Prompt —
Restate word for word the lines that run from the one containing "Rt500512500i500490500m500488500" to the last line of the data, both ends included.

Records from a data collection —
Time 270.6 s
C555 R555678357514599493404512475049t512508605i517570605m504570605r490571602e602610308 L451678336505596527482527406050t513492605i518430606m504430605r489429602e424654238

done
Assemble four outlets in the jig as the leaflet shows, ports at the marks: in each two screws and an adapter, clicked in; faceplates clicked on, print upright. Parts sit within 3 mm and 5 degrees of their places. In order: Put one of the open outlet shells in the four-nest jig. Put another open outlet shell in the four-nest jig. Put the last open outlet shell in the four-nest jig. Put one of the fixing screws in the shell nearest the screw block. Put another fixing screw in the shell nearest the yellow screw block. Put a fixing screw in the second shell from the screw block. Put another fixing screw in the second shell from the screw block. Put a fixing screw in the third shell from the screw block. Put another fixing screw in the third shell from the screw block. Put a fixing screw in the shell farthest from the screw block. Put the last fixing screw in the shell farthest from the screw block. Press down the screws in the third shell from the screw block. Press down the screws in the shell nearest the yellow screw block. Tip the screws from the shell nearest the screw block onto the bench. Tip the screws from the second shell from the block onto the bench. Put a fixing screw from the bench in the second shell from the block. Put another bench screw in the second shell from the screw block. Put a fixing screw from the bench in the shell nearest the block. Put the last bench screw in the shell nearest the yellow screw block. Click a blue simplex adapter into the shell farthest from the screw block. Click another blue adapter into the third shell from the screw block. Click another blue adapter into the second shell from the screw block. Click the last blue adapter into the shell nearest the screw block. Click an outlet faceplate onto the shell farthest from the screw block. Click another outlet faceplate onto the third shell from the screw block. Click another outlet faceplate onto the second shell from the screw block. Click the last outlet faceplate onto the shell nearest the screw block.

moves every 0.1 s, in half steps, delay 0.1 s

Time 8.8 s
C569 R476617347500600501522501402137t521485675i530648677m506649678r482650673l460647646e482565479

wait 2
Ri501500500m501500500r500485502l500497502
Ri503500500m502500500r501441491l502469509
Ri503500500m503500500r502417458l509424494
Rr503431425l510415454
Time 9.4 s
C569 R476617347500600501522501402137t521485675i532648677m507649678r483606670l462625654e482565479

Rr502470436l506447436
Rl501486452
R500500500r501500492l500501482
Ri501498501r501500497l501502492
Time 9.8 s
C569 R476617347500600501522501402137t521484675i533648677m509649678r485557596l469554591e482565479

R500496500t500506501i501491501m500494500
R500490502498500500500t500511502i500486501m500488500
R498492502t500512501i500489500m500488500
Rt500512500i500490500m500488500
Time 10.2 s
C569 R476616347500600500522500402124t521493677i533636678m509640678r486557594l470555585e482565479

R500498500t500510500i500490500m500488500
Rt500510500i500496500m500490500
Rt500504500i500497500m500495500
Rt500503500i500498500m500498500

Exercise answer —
Rt500512500i500490500m500488500
Time 10.2 s
C569 R476616347500600500522500402124t521493677i533636678m509640678r486557594l470555585e482565479

R500498500t500510500i500490500m500488500
Rt500510500i500496500m500490500
Rt500504500i500497500m500495500
Rt500503500i500498500m500498500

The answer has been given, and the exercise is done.